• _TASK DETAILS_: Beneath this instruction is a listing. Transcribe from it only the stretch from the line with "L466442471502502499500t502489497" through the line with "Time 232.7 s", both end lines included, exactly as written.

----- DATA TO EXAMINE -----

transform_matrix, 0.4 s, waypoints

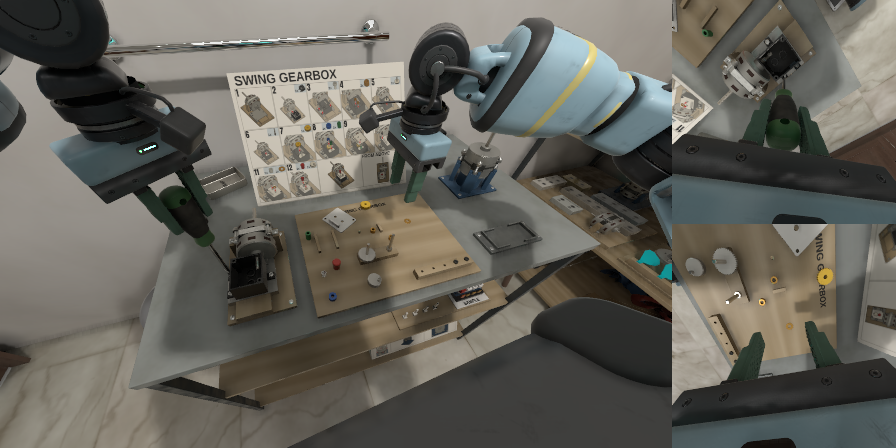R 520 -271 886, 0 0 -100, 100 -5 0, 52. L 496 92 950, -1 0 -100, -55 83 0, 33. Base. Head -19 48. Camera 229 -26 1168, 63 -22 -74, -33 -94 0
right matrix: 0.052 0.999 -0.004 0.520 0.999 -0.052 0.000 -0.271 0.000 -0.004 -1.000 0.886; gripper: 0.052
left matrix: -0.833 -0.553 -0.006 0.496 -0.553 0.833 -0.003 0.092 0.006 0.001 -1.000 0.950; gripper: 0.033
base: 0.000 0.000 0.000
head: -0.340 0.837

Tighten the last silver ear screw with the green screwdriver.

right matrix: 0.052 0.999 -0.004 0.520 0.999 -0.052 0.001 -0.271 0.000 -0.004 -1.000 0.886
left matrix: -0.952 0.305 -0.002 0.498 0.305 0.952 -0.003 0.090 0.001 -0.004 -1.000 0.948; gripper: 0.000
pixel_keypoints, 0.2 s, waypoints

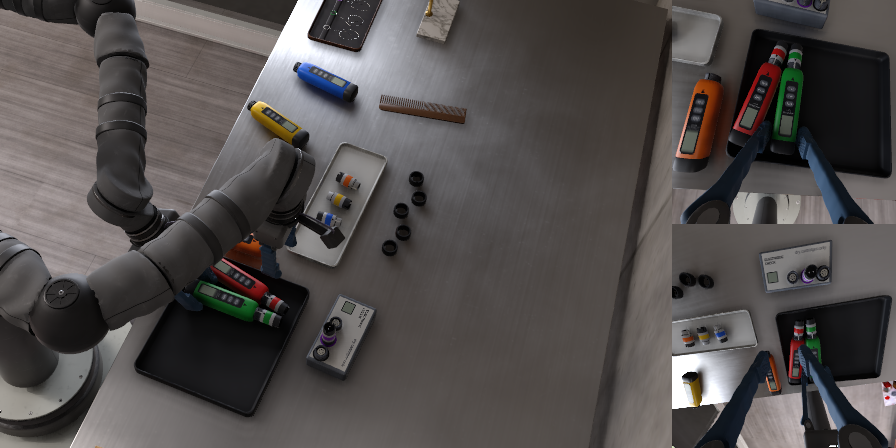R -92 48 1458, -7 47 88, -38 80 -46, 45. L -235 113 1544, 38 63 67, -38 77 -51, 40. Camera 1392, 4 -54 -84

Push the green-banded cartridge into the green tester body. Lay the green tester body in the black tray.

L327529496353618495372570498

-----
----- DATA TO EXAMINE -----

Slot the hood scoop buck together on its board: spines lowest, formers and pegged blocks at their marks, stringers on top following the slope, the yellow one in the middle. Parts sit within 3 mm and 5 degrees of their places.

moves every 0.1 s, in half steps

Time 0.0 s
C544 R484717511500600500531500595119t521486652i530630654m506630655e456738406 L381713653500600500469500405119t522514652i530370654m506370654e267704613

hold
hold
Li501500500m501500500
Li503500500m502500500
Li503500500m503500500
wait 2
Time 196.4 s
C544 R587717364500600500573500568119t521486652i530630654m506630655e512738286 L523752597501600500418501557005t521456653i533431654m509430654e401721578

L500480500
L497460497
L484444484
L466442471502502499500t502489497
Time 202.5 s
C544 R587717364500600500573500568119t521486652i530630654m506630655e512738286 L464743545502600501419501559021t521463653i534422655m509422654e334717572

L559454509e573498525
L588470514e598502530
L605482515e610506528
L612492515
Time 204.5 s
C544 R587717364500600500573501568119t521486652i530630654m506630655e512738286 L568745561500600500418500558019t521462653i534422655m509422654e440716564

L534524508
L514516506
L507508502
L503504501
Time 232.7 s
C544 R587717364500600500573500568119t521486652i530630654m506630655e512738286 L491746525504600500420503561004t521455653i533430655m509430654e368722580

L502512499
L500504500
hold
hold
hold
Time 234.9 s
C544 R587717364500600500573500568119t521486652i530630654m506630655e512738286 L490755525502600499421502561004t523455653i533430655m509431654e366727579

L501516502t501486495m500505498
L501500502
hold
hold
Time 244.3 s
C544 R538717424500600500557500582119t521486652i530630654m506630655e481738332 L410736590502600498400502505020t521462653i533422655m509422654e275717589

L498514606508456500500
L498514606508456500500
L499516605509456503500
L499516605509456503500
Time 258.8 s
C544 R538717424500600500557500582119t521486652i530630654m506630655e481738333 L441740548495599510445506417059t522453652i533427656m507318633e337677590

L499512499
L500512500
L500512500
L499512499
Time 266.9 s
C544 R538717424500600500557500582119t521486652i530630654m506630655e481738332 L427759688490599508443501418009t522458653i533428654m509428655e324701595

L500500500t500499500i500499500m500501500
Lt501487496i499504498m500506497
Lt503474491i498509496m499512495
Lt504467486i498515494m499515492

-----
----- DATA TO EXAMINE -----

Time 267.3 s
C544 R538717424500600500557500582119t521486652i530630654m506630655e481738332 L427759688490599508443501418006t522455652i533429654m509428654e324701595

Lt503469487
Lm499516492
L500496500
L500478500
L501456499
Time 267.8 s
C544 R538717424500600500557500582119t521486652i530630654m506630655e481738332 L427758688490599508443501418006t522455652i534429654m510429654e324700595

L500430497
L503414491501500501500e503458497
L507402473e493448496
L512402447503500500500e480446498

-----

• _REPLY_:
L466442471502502499500t502489497
Time 202.5 s
C544 R587717364500600500573500568119t521486652i530630654m506630655e512738286 L464743545502600501419501559021t521463653i534422655m509422654e334717572

L559454509e573498525
L588470514e598502530
L605482515e610506528
L612492515
Time 204.5 s
C544 R587717364500600500573501568119t521486652i530630654m506630655e512738286 L568745561500600500418500558019t521462653i534422655m509422654e440716564

L534524508
L514516506
L507508502
L503504501
Time 232.7 s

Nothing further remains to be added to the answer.